В бараке, куда меня поместили, стоял у окна длинный, вроде кухонного, стол. Вдоль стен громоздились старые, почерневшие вагонки. Они скрипели, шатались. Первое время я не интересовался теми, кто меня окружал. Все казались одинаковыми серыми тенями. Затем постепенно начал различать…
Над всеми в бараке главенствовал инженер-москвич Кузьма Владимирович Филиппов — коренастый, мрачный человек. С тоской вспоминал Москву, родных, часто повторял, словно заучивал наизусть, номер своего домашнего телефона… Здесь Филиппов был прорабом. Ходил на самый трудный участок — прокладку дороги в тайге. Возвращался изнеможенным. Отдыхать сразу не ложился, долго сидел с нарядчиком, планируя работы на завтра.
— Надо, чтобы всегда хотелось работать, — говорил он. — Тогда, выживем… Коль руки двигаются, то и зубы жуют!
На одной вагонке со мной помещался белорус Гриша Спиридович. Носил он брезентовые цвета хаки сапоги, ватник с короткими рукавами, ходил быстро, почти стремительно, слегка кренился набок. Привезли его с другой штрафной — 08, реорганизованной в лагерный пункт для женщин. Там он прокладывал бетонную трубу, рыл канаву в болоте. Здесь пришлось одному вести все материально-финансовое хозяйство лагпункта. Еле выпросил в помощь украинского паренька Илью Осадчего. А тот — язвенник: день работал, два — на вагонке в бараке валялся, стонал.

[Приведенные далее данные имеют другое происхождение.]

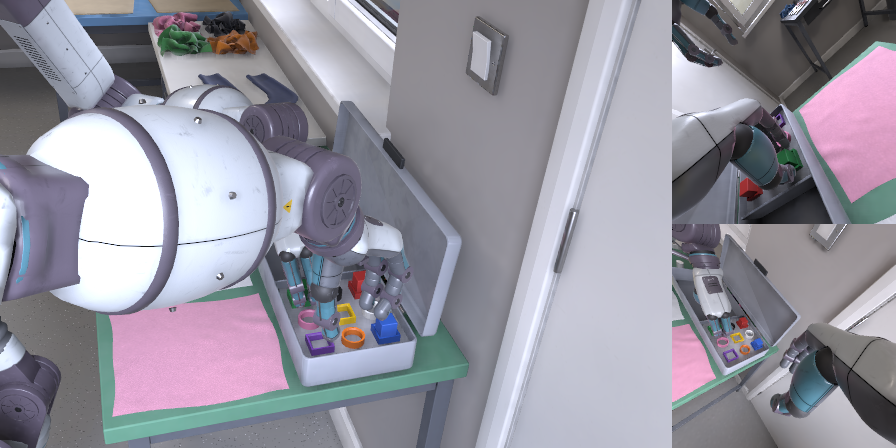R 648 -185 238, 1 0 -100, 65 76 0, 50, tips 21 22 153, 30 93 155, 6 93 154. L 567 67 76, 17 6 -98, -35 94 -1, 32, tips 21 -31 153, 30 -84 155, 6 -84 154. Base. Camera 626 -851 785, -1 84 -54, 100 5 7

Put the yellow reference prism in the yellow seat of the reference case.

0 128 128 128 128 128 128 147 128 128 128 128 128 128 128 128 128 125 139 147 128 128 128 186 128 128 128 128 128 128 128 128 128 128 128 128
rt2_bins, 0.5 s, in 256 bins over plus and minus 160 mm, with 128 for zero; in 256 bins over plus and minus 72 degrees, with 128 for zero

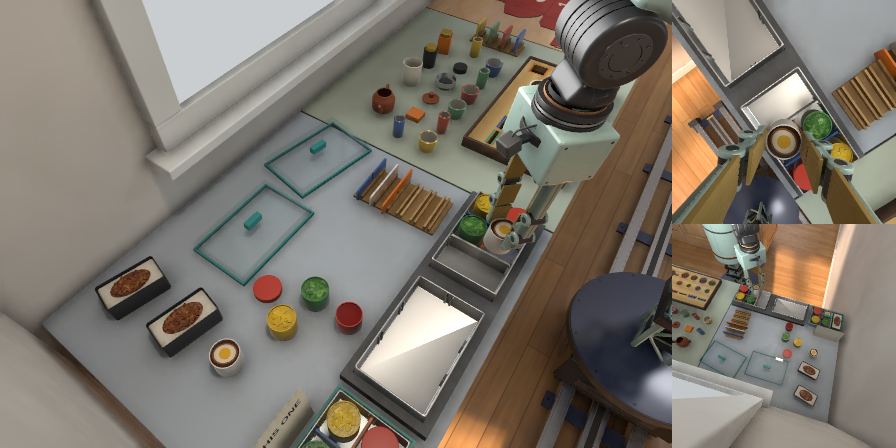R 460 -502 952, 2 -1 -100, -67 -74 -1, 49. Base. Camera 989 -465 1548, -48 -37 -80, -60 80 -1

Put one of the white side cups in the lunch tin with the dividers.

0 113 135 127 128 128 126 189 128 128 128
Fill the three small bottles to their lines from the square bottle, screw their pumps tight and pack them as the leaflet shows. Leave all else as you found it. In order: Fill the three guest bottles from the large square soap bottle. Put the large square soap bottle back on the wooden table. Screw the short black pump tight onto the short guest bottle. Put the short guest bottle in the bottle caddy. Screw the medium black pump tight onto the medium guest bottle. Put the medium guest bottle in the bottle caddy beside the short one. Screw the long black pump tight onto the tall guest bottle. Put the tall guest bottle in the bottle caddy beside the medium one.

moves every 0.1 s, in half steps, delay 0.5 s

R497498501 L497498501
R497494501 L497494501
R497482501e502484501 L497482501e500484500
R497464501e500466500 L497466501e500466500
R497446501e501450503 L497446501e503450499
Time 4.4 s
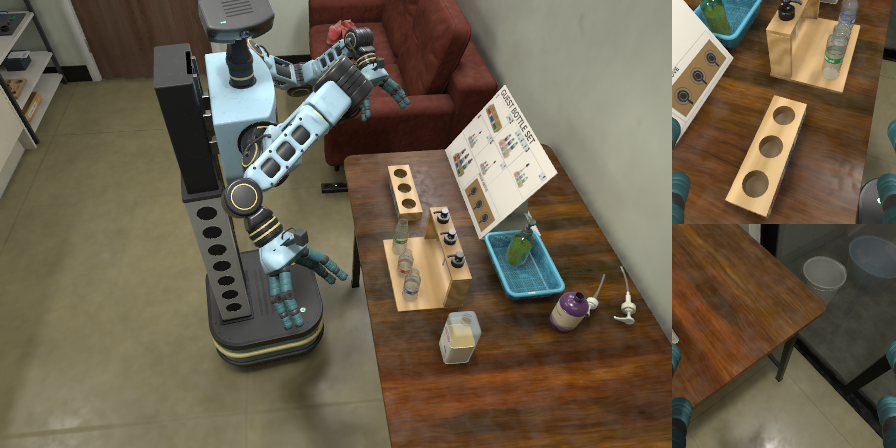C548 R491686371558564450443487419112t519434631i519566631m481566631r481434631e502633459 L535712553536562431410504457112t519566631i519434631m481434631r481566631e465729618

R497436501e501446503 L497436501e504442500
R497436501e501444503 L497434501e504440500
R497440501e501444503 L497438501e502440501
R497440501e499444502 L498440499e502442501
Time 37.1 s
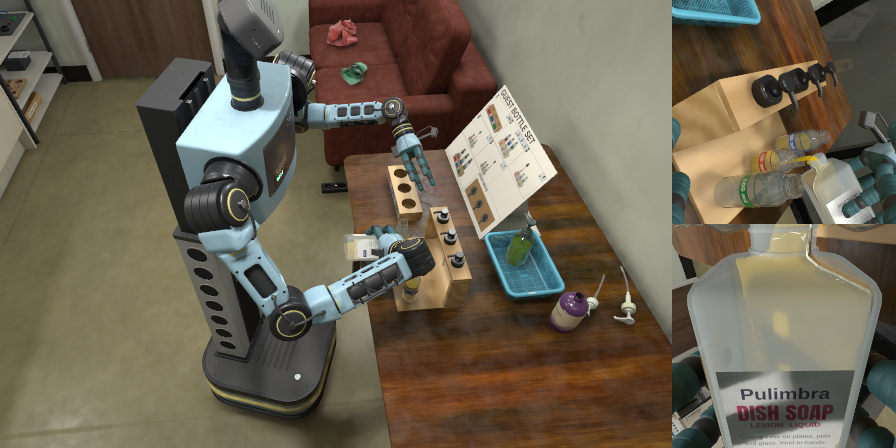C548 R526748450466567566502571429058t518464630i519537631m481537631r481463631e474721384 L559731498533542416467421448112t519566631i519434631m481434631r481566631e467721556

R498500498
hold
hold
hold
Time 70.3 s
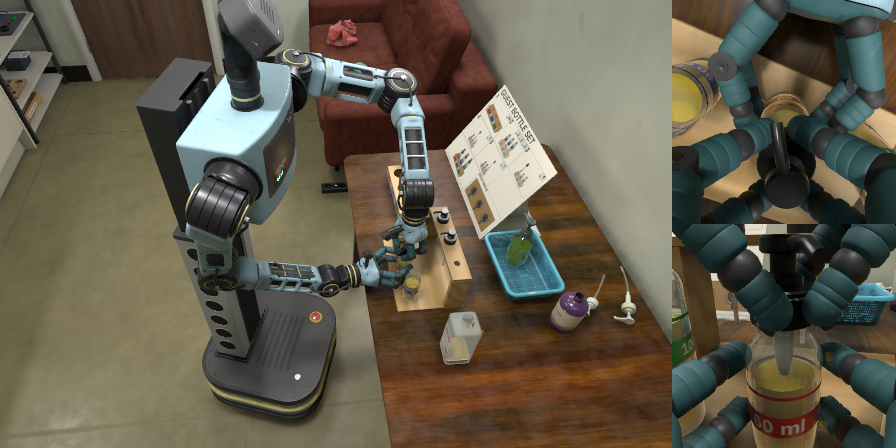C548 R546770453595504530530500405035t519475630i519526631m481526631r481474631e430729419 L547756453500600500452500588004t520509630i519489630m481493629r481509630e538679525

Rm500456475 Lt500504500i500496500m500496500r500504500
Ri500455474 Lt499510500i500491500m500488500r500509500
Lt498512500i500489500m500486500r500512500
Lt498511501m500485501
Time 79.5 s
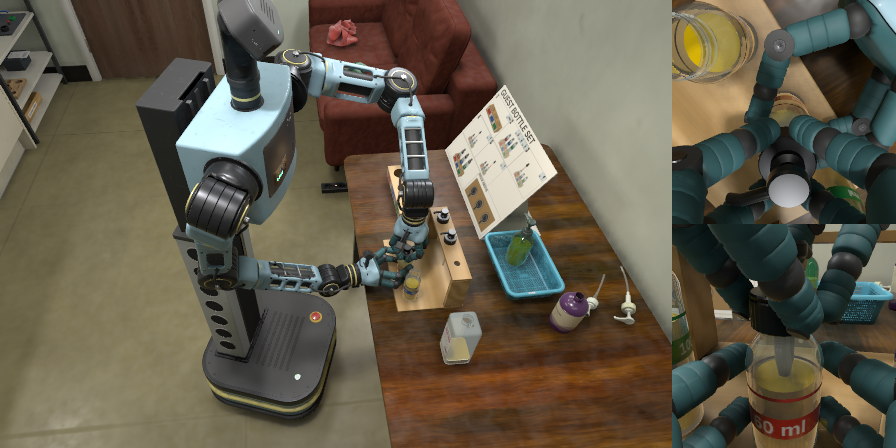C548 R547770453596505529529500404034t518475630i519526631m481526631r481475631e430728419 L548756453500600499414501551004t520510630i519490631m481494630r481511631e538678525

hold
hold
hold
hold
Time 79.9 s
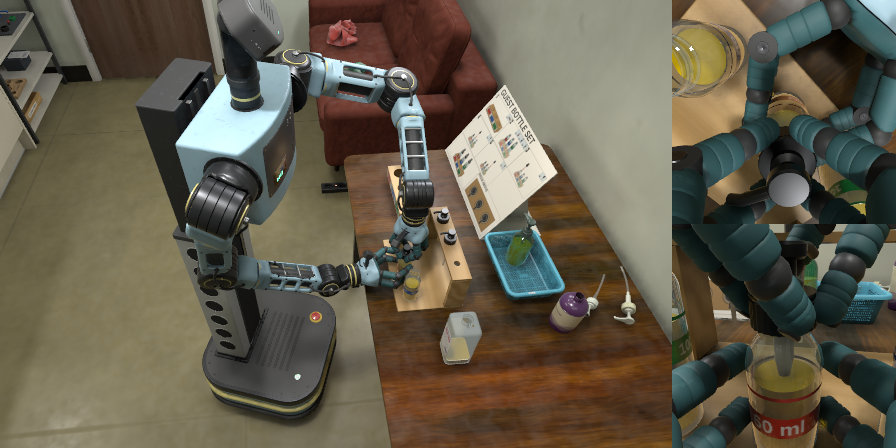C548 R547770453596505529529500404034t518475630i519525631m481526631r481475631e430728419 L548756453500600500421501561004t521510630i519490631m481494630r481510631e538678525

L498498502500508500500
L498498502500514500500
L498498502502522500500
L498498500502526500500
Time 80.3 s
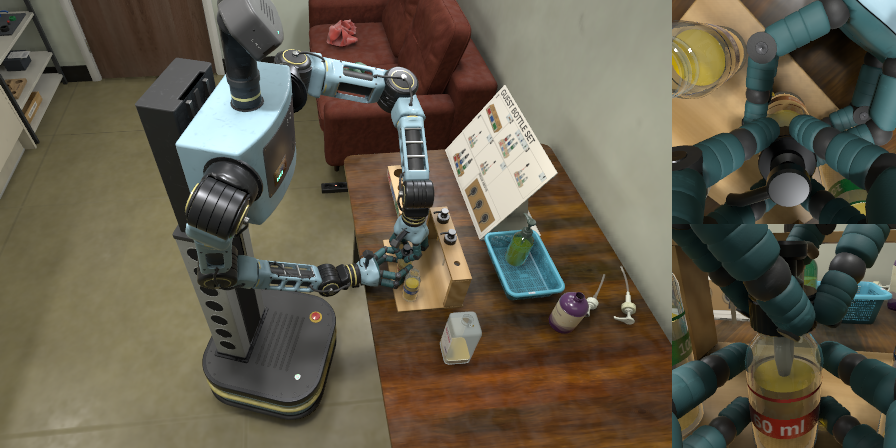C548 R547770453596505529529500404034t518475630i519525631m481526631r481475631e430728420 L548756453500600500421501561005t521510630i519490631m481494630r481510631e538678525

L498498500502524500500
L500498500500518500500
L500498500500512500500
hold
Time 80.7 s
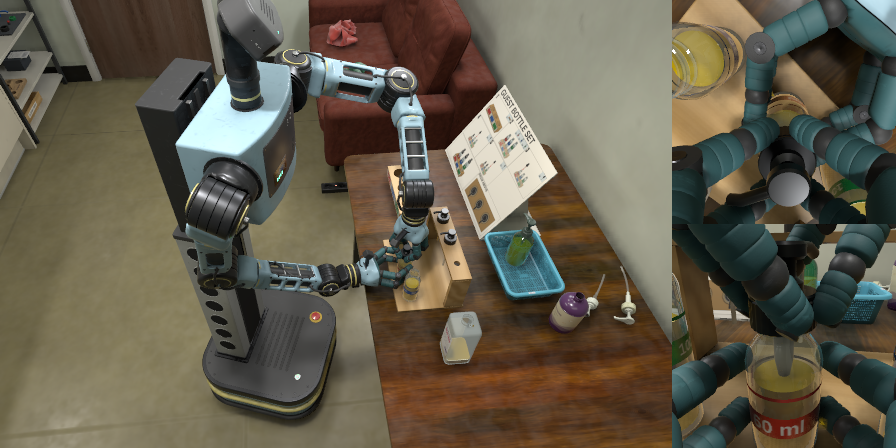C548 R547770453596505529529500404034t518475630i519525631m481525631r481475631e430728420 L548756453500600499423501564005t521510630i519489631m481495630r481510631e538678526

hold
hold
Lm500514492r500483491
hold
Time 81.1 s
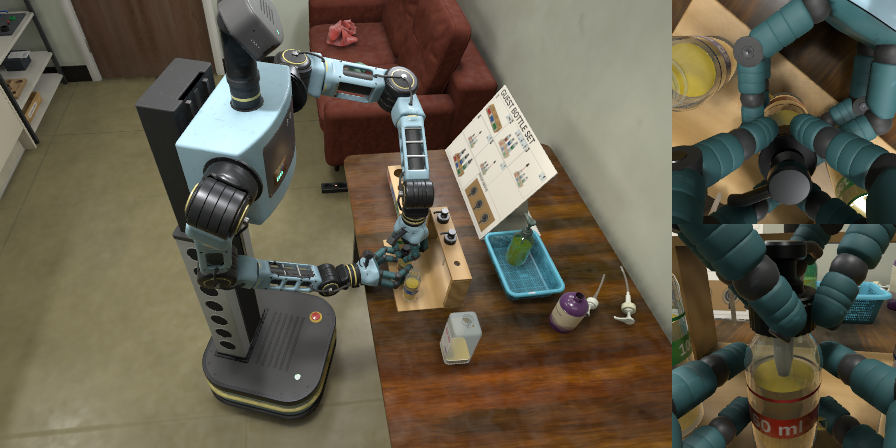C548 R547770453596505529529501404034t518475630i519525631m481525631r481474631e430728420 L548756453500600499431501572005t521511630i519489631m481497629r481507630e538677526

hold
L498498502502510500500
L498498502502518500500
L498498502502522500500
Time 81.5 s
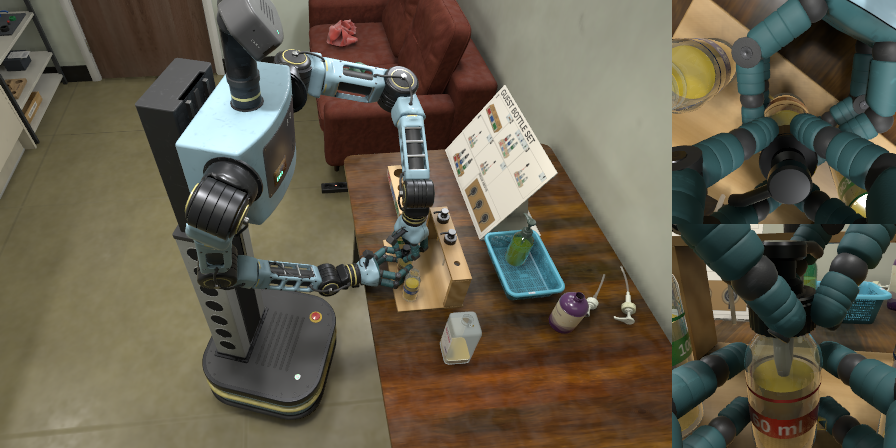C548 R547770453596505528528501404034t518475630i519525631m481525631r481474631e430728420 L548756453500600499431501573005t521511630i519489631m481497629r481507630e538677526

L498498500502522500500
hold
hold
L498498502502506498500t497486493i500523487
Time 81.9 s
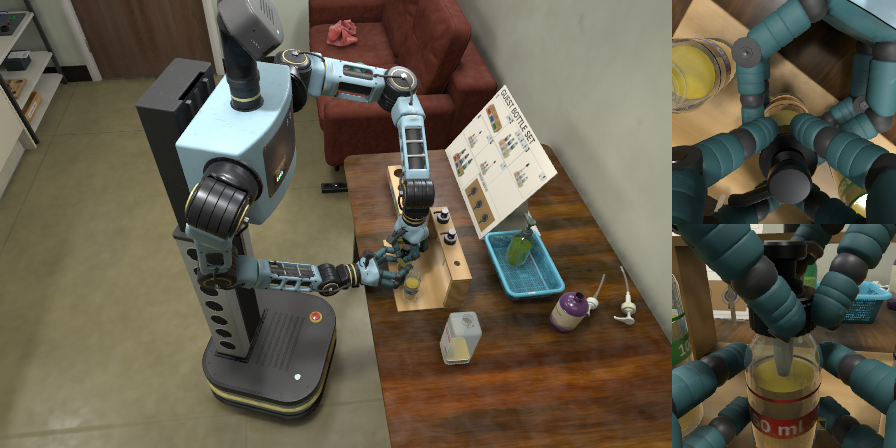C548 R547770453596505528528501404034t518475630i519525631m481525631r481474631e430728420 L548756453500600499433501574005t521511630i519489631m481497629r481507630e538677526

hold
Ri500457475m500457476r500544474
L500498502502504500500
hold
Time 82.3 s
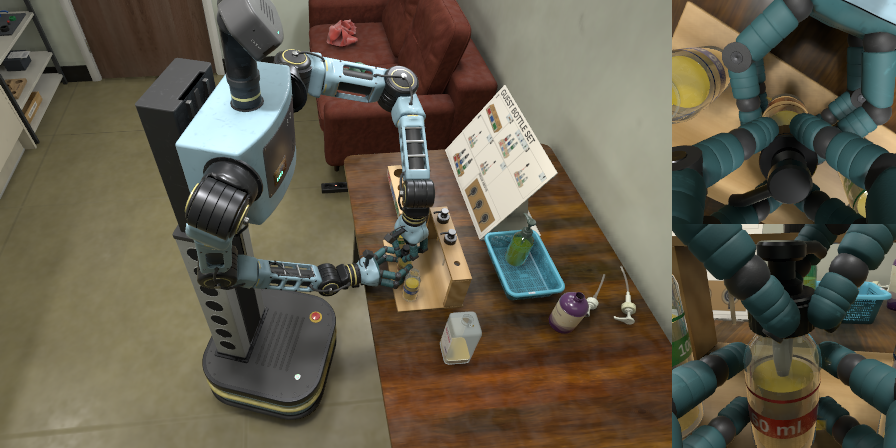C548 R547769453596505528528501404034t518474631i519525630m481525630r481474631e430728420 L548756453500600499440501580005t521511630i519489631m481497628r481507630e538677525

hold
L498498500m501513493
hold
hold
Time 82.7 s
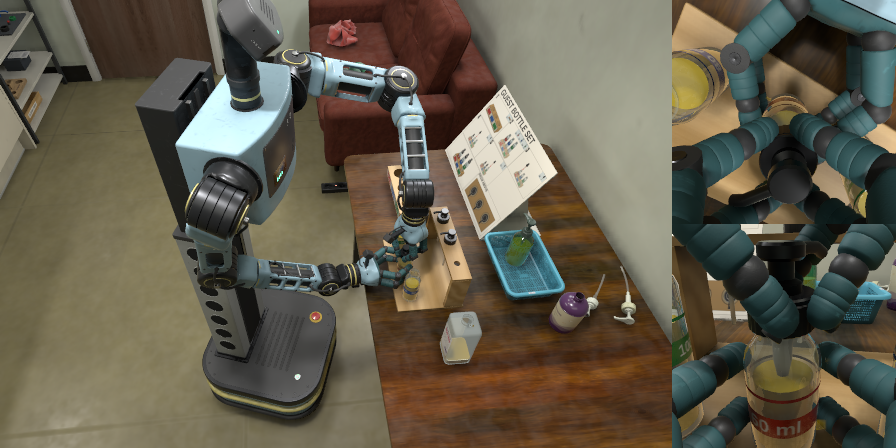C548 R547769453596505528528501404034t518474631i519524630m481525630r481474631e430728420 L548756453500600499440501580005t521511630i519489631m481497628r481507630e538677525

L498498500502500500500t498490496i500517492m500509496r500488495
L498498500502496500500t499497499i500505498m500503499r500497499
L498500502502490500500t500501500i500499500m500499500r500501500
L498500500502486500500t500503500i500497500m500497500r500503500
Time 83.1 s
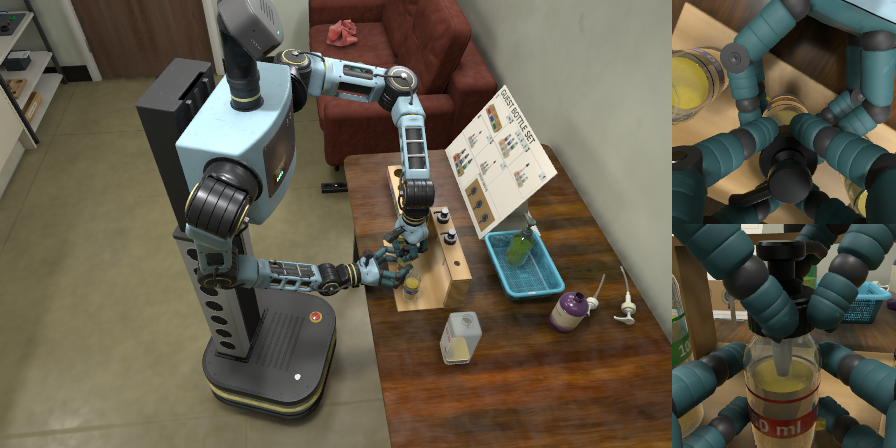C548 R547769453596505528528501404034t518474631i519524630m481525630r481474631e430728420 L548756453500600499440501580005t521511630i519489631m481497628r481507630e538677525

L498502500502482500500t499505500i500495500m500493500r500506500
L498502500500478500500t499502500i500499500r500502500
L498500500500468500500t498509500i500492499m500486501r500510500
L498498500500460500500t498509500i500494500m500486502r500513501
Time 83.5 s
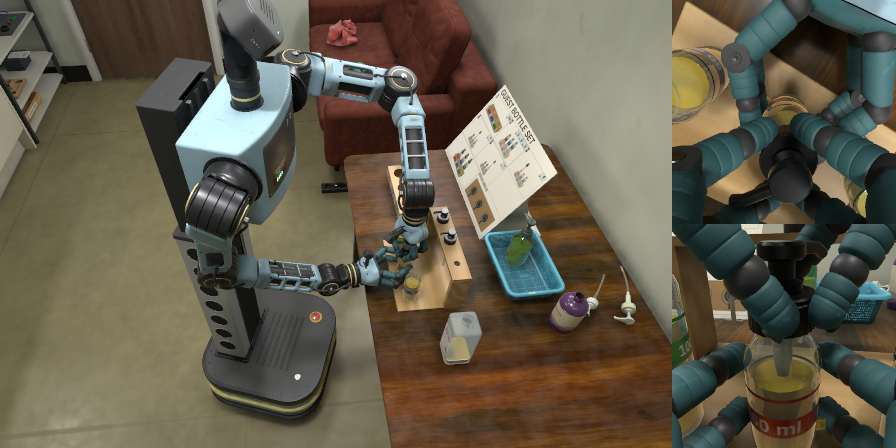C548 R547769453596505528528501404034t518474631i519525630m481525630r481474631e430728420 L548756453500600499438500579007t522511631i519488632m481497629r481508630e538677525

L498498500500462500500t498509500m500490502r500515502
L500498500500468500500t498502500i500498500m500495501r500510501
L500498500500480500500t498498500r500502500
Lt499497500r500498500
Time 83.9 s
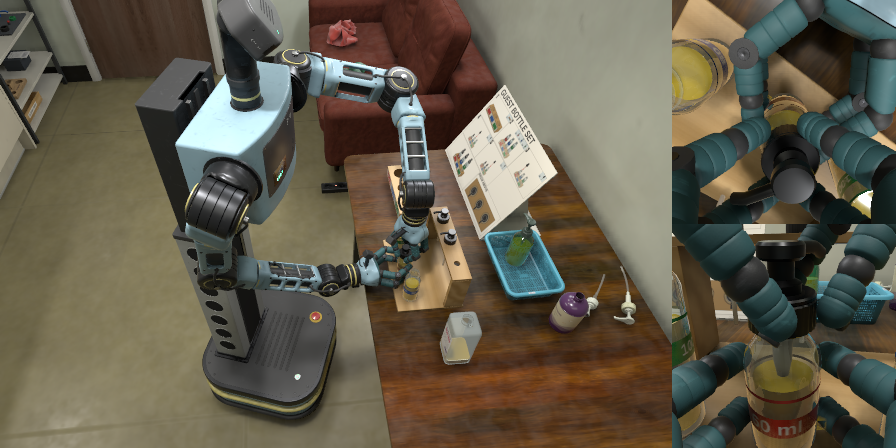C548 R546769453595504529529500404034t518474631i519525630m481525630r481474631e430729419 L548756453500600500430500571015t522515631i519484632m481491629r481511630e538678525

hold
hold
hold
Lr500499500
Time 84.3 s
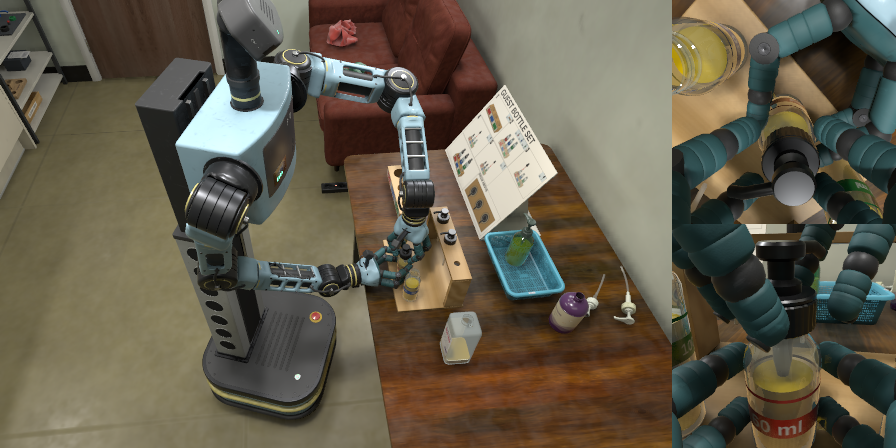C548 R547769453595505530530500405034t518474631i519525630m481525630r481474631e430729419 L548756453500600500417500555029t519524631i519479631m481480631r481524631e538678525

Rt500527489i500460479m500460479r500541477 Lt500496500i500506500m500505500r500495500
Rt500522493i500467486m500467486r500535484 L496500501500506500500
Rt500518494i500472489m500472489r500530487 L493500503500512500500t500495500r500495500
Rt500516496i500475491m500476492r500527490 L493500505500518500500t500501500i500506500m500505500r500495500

Иногда подсаживался ко мне перемолвиться словом Михаил Григорьевич Купцов, в прошлом заместитель начальника Главхлопка СССР: бородка клинышком, в мелких колечках, во рту трубка. Мускулы словно сталью налиты. Здороваться с ним за руку надо осторожно: может пальцы раздавить! Удивлялись: как сумел он сохранить богатырскую силу? Ведь с тридцать седьмого прошел, как и многие другие, все круги тюремного ада, на Колыме в каторжном труде изводился, голод и мороз грызли его, а вот поди ж ты: атлет и только! С детства, говорит, закалялся, горячий уголь держал на ладони, купался в проруби. Внешне Купцов поразительно спокойный, уравновешенный. Следователи называли его «человеком без нервов». А в лагере у него все-таки душа сдвинулась с места: выдавали глаза.
— Ты же старый большевик, — однажды сказал я. — Не веришь?
— Верю! Но не дождусь. Мотор пошаливает, братец мой…
Купцов выработал в себе холодное равнодушие ко всему происходящему вокруг: не обращал внимания на придирки надзирателей и начальника режима, ни от какой работы не отказывался, никогда никого ни о чем не просил. Только, пожалуй, не мог спокойно смотреть, как, впрочем, и многие из нас, на трапезы Дрыги — жирного дылды в тельняшке. Дрыга на правах заведующего столовой приносил в барак миску с жареной картошкой. Как бы дразня нас, с чавканьем уплетал этот «деликатес», сдабривая чесноком. Картошку (ее вкус все позабыли) умудрялся добывать за зоной, а чеснок выпрашивал у заключенных из посылок. Попробуй не дать!
Делил с Дрыгой яства мадьяр Шарсеги, его прислужник, — «шестерка», личность во всех отношениях темная: умел ладить с надзирателями и во всеуслышание нес всяческую антисоветскую ахинею.